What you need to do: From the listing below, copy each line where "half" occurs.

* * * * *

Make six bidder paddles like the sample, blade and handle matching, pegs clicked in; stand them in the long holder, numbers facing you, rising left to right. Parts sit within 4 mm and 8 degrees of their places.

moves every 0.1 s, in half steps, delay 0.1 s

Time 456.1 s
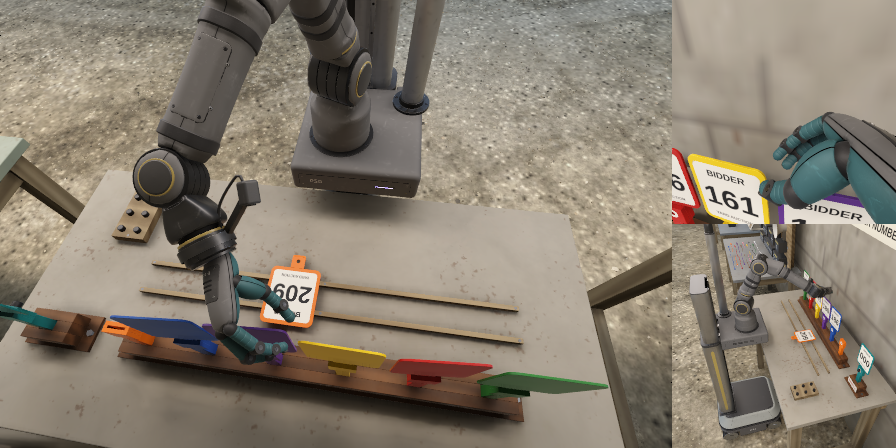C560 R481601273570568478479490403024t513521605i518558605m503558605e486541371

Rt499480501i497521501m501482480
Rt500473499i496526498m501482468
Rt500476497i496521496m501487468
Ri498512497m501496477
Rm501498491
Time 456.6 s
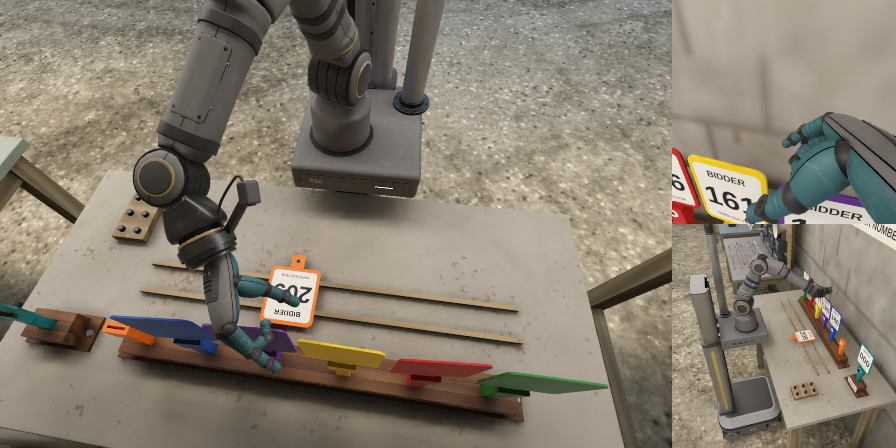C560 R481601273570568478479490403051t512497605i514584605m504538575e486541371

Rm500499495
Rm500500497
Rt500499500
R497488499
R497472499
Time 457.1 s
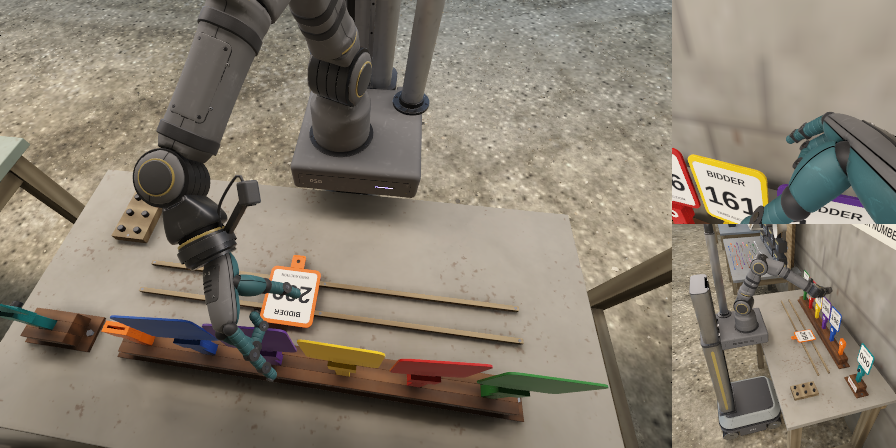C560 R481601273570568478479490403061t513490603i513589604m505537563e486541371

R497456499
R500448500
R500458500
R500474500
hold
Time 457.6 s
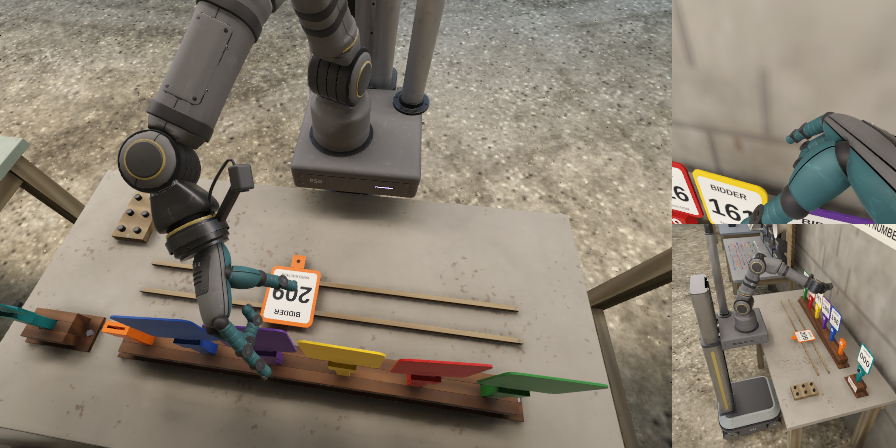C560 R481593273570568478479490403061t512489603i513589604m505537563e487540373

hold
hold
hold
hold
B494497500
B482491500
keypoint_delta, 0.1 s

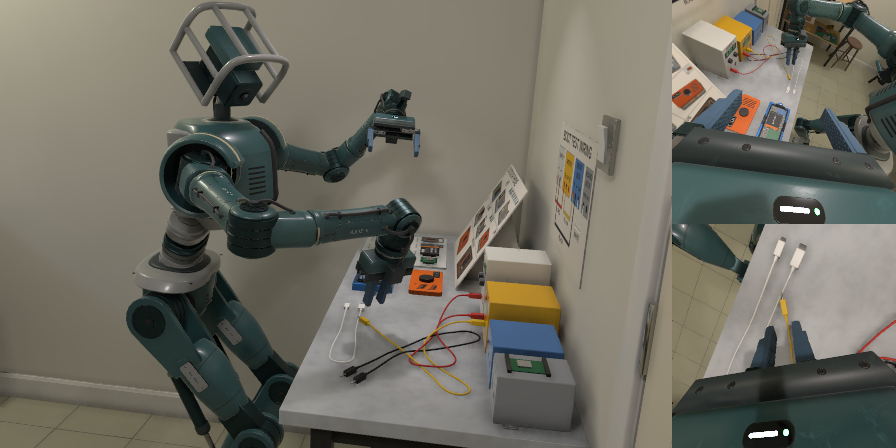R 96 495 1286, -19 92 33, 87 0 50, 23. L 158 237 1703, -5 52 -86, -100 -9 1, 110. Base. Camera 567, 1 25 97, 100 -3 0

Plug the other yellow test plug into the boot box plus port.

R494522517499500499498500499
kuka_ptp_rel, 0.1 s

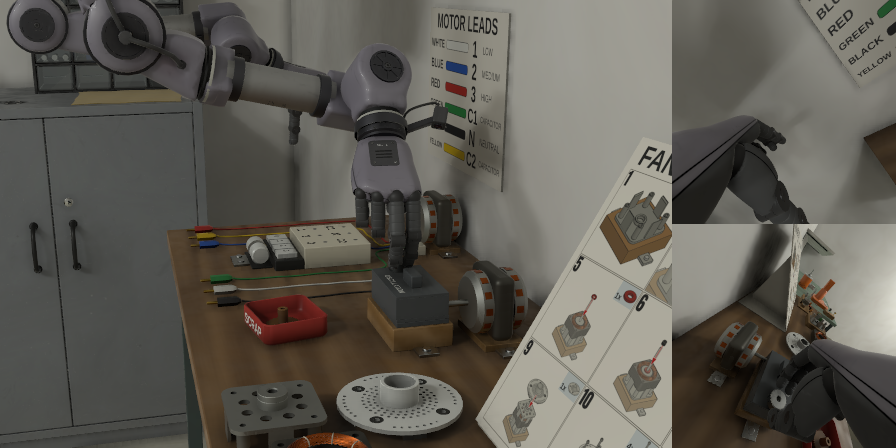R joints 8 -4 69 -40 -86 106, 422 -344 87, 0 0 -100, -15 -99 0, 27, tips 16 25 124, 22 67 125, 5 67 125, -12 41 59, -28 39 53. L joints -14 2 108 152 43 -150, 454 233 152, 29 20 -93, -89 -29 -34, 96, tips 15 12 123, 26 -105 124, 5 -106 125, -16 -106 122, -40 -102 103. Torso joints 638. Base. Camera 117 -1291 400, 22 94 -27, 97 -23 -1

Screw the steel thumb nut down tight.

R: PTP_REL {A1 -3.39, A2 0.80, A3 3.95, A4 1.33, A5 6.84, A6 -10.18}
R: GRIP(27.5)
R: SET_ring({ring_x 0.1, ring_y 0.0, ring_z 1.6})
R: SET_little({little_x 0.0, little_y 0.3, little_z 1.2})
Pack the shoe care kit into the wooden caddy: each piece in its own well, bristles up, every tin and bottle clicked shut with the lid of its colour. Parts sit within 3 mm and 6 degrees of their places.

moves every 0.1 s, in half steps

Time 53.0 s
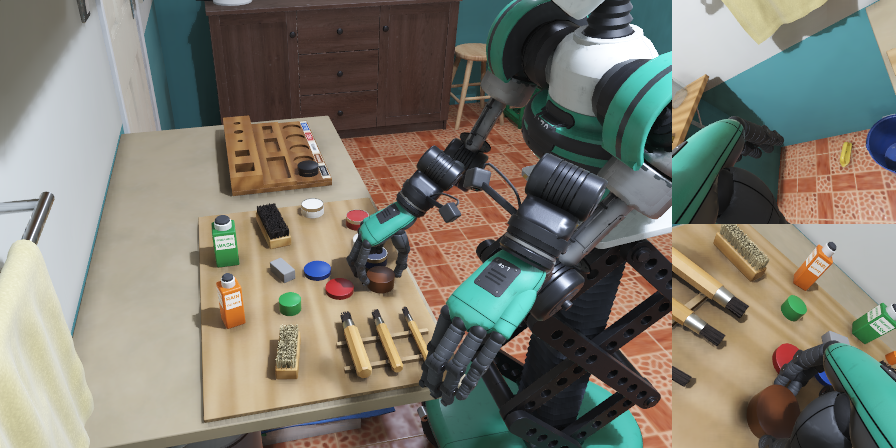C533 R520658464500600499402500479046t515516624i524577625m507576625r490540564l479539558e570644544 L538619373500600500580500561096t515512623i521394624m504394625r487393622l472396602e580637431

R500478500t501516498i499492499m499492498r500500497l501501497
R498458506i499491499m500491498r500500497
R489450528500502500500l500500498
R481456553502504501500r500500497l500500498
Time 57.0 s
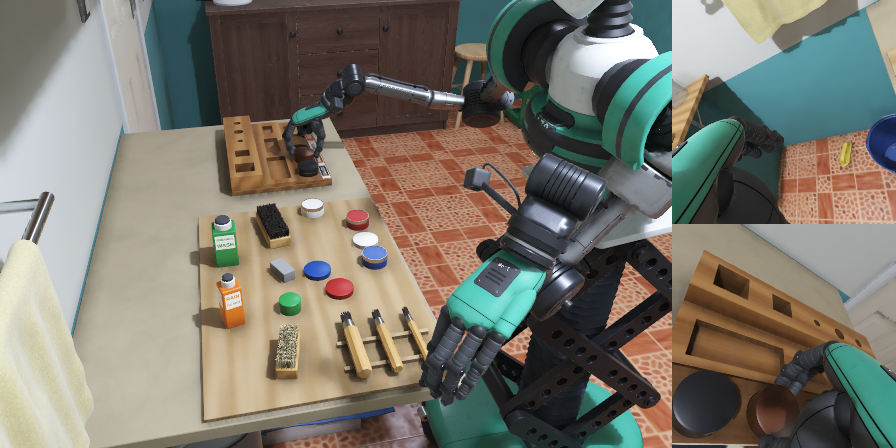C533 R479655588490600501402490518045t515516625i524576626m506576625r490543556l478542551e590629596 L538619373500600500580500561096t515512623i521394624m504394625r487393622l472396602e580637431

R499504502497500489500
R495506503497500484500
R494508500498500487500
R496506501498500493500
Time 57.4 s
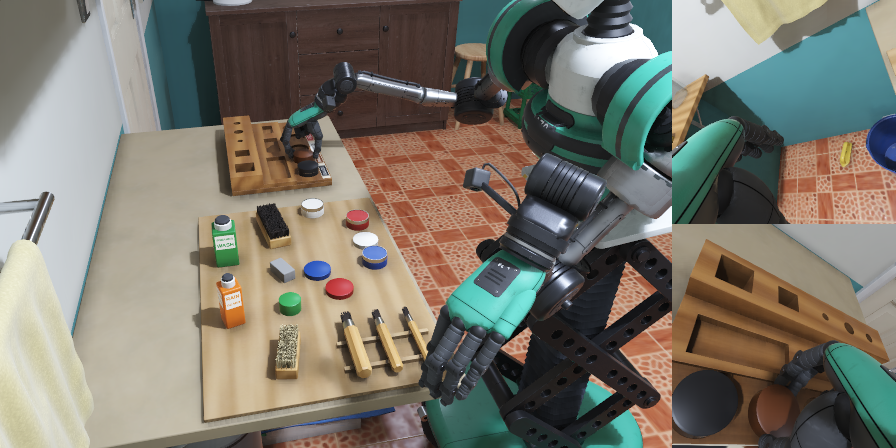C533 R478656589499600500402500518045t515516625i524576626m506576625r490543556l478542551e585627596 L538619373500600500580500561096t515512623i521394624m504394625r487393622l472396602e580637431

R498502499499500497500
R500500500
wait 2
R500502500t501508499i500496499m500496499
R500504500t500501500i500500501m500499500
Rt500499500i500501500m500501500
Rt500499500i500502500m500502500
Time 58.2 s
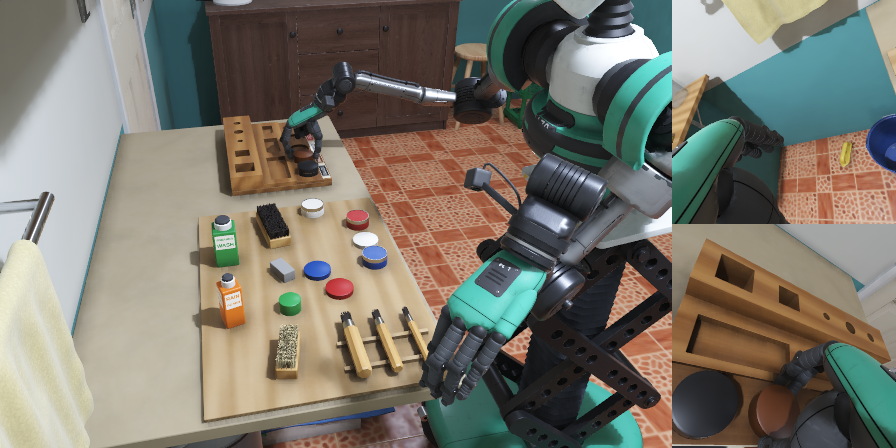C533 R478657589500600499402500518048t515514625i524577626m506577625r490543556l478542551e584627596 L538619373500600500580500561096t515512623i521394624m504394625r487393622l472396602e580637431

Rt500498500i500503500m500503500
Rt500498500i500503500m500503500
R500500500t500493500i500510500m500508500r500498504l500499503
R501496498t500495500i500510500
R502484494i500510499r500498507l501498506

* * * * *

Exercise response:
moves every 0.1 s, in half steps, delay 0.1 s
moves every 0.1 s, in half steps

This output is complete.